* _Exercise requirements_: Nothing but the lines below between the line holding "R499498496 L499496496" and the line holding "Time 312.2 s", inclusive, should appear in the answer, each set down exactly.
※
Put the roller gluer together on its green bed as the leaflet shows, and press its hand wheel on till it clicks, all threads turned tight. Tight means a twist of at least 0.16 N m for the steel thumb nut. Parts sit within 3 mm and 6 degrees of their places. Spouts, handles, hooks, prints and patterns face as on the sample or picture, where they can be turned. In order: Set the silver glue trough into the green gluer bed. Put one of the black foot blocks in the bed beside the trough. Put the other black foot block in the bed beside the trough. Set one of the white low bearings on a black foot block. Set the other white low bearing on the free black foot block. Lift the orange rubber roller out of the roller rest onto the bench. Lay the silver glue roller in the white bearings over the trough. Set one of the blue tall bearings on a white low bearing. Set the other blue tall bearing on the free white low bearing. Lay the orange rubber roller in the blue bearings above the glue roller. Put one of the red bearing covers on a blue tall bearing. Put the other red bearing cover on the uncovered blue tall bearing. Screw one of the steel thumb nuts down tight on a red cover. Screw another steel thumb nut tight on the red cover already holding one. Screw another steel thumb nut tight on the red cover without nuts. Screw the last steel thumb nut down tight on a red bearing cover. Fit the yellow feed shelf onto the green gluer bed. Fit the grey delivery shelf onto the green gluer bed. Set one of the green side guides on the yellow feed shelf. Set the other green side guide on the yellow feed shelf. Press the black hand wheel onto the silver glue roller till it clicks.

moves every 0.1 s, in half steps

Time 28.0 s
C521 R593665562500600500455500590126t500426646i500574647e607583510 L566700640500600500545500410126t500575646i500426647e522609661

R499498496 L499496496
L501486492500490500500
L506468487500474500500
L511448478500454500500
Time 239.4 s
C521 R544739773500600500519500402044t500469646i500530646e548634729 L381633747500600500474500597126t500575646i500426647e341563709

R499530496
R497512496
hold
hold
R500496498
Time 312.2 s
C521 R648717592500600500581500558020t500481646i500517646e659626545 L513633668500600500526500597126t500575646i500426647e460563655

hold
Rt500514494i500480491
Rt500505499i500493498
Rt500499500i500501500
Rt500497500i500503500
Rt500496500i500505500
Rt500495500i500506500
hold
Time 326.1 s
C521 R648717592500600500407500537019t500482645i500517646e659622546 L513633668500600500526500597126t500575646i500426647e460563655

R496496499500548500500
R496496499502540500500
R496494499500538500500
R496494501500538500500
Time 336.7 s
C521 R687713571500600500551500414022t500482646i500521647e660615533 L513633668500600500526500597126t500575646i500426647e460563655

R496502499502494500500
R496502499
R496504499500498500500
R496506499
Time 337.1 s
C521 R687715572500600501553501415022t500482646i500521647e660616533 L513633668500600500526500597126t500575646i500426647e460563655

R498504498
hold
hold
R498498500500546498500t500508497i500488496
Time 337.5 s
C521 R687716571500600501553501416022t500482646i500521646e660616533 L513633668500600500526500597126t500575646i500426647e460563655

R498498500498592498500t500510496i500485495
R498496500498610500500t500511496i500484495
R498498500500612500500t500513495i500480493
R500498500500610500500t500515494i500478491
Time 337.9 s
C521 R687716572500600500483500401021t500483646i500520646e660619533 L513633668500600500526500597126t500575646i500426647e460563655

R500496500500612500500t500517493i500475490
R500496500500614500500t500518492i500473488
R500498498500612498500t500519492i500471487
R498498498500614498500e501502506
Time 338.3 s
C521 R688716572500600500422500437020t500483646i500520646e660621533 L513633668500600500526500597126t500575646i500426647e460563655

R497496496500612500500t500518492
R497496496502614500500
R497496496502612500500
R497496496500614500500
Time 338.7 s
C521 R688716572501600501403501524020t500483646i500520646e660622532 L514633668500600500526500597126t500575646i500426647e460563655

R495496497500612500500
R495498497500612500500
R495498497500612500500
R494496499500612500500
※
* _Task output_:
R499498496 L499496496
L501486492500490500500
L506468487500474500500
L511448478500454500500
Time 239.4 s
C521 R544739773500600500519500402044t500469646i500530646e548634729 L381633747500600500474500597126t500575646i500426647e341563709

R499530496
R497512496
hold
hold
R500496498
Time 312.2 s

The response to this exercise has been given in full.